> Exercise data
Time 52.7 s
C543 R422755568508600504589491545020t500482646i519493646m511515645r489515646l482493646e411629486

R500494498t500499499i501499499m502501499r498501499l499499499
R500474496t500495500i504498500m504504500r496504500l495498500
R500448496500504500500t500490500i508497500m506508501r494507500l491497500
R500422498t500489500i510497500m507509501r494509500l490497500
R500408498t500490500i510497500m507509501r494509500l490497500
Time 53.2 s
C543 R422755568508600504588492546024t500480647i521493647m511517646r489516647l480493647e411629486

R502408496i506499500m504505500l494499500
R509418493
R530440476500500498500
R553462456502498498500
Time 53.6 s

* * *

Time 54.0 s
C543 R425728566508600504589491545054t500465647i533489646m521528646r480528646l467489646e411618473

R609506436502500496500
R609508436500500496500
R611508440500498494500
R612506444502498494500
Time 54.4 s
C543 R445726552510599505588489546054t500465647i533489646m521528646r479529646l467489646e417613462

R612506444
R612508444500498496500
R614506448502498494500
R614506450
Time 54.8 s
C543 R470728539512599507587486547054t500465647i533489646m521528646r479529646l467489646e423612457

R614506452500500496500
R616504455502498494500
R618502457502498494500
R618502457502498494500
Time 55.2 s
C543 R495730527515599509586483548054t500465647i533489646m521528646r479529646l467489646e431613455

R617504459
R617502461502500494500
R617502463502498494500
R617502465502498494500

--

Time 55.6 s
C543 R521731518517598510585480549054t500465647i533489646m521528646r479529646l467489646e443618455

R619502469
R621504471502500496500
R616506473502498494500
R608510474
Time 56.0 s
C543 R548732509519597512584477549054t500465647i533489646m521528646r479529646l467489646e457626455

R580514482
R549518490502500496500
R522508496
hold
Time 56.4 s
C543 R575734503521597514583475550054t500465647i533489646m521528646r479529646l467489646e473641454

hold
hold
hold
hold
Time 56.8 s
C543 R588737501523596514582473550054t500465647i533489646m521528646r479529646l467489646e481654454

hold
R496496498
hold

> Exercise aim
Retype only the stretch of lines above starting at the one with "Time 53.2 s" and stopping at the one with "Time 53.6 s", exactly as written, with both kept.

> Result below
Time 53.2 s
C543 R422755568508600504588492546024t500480647i521493647m511517646r489516647l480493647e411629486

R502408496i506499500m504505500l494499500
R509418493
R530440476500500498500
R553462456502498498500
Time 53.6 s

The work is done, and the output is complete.